CD36, or glycoprotein IV, is also an adhesion receptor limited to immature erythroid cells. CD36 can bind to endothelial receptors via von Willebrand factor and extracellular matrix proteins such as TSP. It can mediate adhesion to α Vβ 3 receptors on the endothelium via TSP. It has also been suggested that the interaction of CD36 with thrombospondin and α Vβ 3 is a potential mechanism by which HbS erythrocyte adhesion may contribute to vaso-occlusion.18,19
Another erythrocyte adhesion receptor for TSP is CD47, also known as integrin-associated protein (IAP). CD47 is expressed by both normal and HbS erythrocytes. However, normal erythrocytes do not adhere to TSP in the same way as HbS erythrocytes. The reason for this difference is unclear. However some investigators have suggested that one reason may be the abundance of reticulocytes in SCD patients, since reticulocytes express α4β1 integrins, and CD47 is thought to function only in association with integrins. Brittain et al. showed that CD47 stimulates HbS erythrocyte binding to immobilized TSP, VCAM-1, and soluble fibronectin through activation of the α 4β 1 integrin on these cells.20
LW glycoprotein, or ICAM-4, is another erythrocyte adhesion molecule implicated in HbS red cell adherence to endothelium. It is a member of the immunoglobulin superfamily, is found mostly on erythrocytes, and binds to α V-integrin ligands.
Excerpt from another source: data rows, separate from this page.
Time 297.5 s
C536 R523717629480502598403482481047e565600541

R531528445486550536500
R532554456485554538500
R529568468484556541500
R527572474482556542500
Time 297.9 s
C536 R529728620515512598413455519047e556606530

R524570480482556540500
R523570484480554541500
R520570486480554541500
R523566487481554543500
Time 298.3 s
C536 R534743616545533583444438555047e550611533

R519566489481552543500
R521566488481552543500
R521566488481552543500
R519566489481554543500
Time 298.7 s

Kaul et al. first provided evidence that α Vβ 3 contributes to HbS erythrocyte-endothelial interactions and therefore to vaso-occlusion. They showed that antibodies to α V-integrin inhibited HbS erythrocyte adherence to rat endothelium treated with PAF and also improved microcirculation.21 Zennadi et al. demonstrated that ICAM-4 was the red cell ligand for endothelial cell α Vβ 3 and can be activated by epinephrine through a PKA-dependent pathway, therefore also suggesting a role for physiological stress in triggering vaso-occlusive events.22,23 In a later study, Kaul et al. also demonstrated that inhibition of ICAM-4-αVβ3 interactions by ICAM-4-derived peptides improved circulation of red cells,24 thereby suggesting that this could be a potentially useful therapeutic target.
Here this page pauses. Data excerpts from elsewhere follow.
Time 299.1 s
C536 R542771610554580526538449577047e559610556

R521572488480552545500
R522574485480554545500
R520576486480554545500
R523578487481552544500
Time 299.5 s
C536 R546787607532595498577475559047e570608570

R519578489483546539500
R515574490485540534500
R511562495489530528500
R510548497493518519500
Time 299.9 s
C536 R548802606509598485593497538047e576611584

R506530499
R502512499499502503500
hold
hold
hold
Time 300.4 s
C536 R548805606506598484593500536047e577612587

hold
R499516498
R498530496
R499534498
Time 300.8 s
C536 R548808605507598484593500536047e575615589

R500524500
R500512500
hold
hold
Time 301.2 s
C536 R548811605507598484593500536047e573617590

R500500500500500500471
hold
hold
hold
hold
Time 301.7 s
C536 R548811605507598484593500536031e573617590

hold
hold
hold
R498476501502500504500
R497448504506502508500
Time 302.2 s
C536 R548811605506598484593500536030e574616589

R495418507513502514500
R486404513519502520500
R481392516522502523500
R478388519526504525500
The exposure of phosphatidylserine on erythrocytes has also been shown to contribute to erythrocyte adhesion to endothelium.8,25 The distribution of phospholipids in the normal erythrocyte membrane is asymmetrical, with phosphatidylserine located exclusively in the inner leaflet. In SCD, erythrocyte damage leads to loss of the normal phospholipid arrangement, and phosphatidylserine is exposed at the surface.26 Manodori et al. showed that phosphatidylserine exposure on HbS erythrocytes leads to phosphatidylserine-mediated erythrocyte adhesion to the extracellular TSP of a cultured endothelial monolayer. This adhesion was reduced when phosphatidylserine was blocked by annexin V.8
The adhesion molecule CD147, a highly glycosylated cell surface protein, is also expressed by mature circulating erythrocytes, is expressed throughout erythroid development and by leukocytes, platelets and endothelial cells. It is the carrier molecule for the blood group antigen Ok. Soluble recombinant forms of this protein bind to various cells, including endothelial cells, and the lack of CD147 has been implicated in RBC trapping in the spleen.27 However, it is as yet unclear how this adhesion molecule might contribute to vaso-occlusion.
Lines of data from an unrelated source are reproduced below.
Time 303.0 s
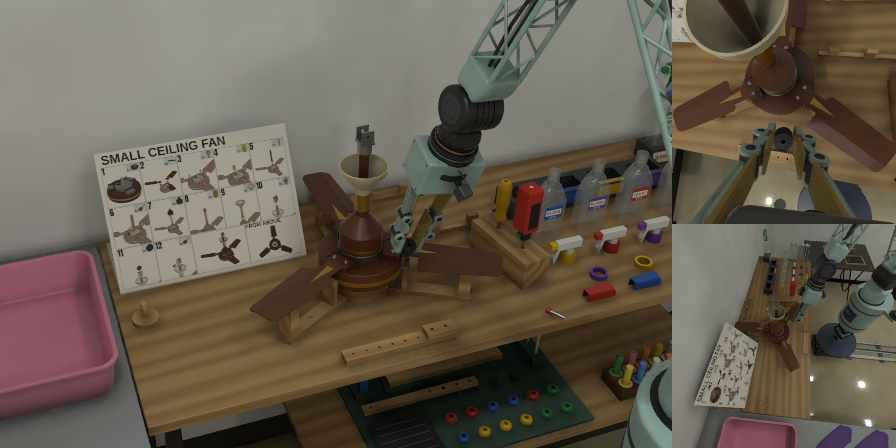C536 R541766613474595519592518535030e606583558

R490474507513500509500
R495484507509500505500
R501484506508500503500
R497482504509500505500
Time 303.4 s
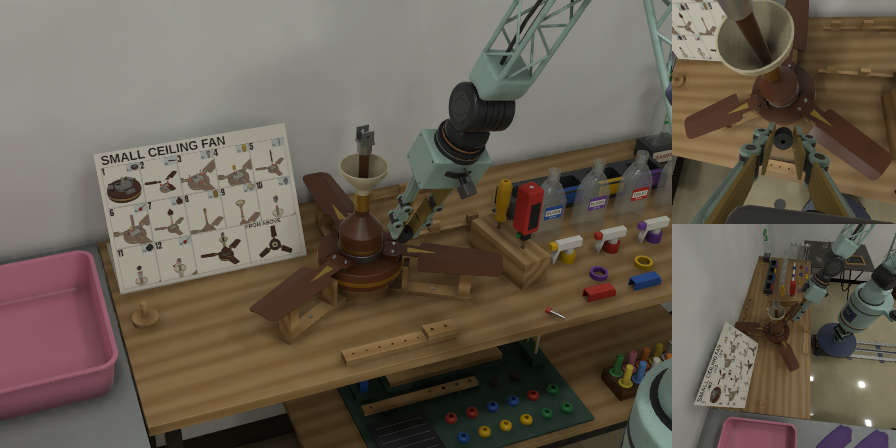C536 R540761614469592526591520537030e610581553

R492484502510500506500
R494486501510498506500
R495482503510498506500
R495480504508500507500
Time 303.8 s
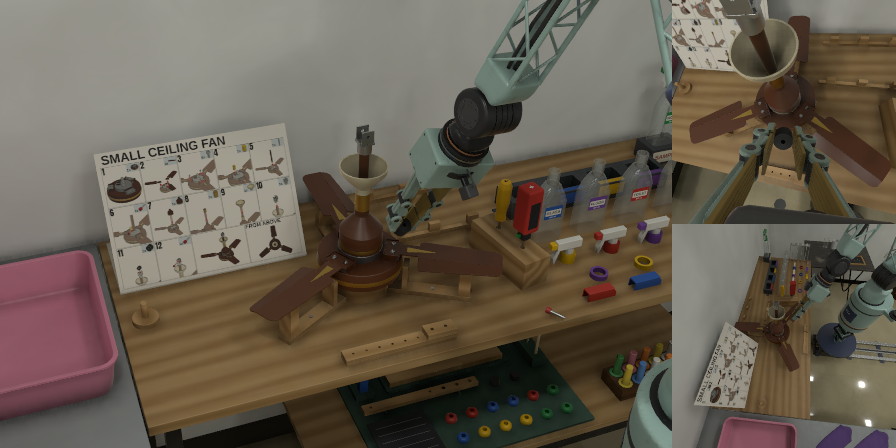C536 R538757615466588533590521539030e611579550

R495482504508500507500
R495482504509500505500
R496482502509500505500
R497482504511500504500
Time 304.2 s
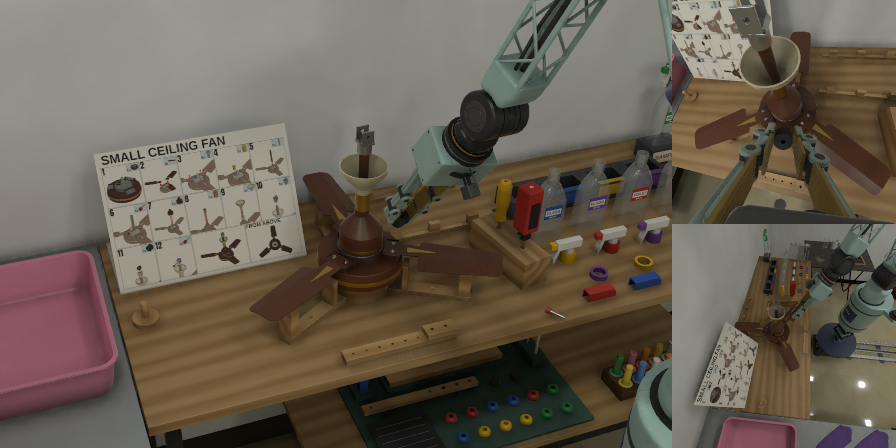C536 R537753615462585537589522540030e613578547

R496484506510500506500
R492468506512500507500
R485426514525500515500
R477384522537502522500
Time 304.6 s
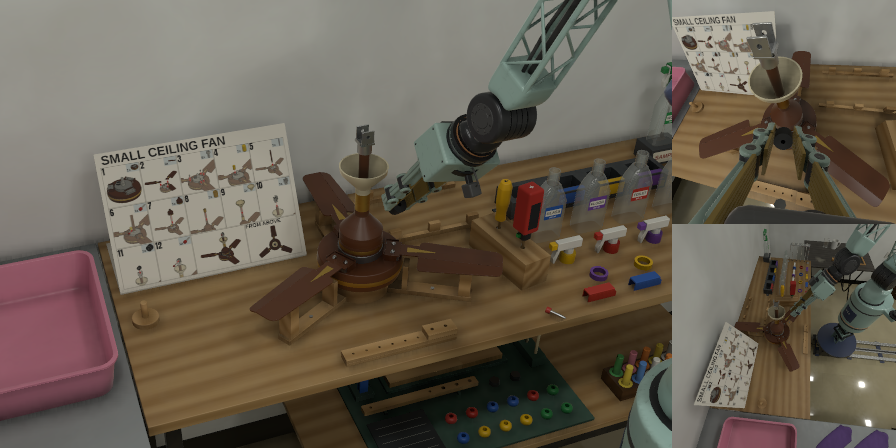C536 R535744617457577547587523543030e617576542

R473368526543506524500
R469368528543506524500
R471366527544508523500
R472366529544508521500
Role of leukocytes in vaso-occlusion
Clinical observations that leukocytosis correlates with poor outcome and increased severity of disease in some patients suggest that leukocytes play a role in the pathogenesis of SCD. A high steady state leukocyte count is a risk factor for acute chest syndrome, stroke, and mortality. In a multicenter study of hydroxyurea in adults, the clinical benefits correlated with a reduction in the neutrophil count, even without the expected increase in hemoglobin-F levels.3,28 In vitro studies have also demonstrated that HbS erythrocytes bind to neutrophils in a static adhesion assay.29 It has been suggested that activation of the vascular endothelium promotes leukocyte recruitment, activation and adhesion, culminating in adhesive interactions between circulating erythrocytes and adherent leukocytes. The HbS erythrocytes may then become trapped, and this promotes deoxygenation and sickling of the erythrocytes. Vaso-occlusion may then occur as the flow of the HbS erythrocytes is impaired. Neutrophils in SCD patients have also been shown to be less deformable than those in patients without SCD. This makes it more likely that adherence of these cells could contribute to vascular obstruction.1
Leukocyte adhesion to vascular endothelium is mediated by the interaction of leukocyte adhesion molecules L-selectin (CD62L), α Mβ 2 integrin (CD11b/18) and α Lβ 2 integrin (CD11a/18) with endothelial adhesion molecules, including intercellular adhesion molecule-1 (ICAM-1), vascular adhesion molecule-1 (VCAM-1), E-selectin, and P-selectin.28 These endothelial adhesion molecules are also implicated in vascular inflammation. A role for CD64 has also been demonstrated specifically in the adhesion of neutrophils to the endothelium.30 Turhan et al. demonstrated that recruitment of leukocytes was reduced in sickle mice lacking P- and E-selectins, resulting in protection from vaso-occlusion and increased survival.31 This and other studies clearly suggest a role for leukocyte adhesion in vaso-occlusion.
Conflicting data have been published regarding the expression of integrins on the surface of neutrophils in SCD. Fadlon et al. and Benkerrou et al. reported no difference in leukocyte integrin expression between SCD patients and healthy controls.30,32 However, in a later study, Okpala et al. found that steady state expression of α Mβ 2 integrin by neutrophils and of α Lβ 2 by lymphocytes was higher in SCD patients compared with healthy controls.28 All these studies agree that expression of L-selectin, which seems to be primarily responsible for the contact between leukocytes and the blood vessel wall, is increased in SCD patients experiencing vaso-occlusive crises.28,30,32 Animal data suggest that the leukocyte subclass predominantly recruited to the endothelium and participating in the vast majority of interactions with circulating HbS erythrocytes is composed of neutrophils.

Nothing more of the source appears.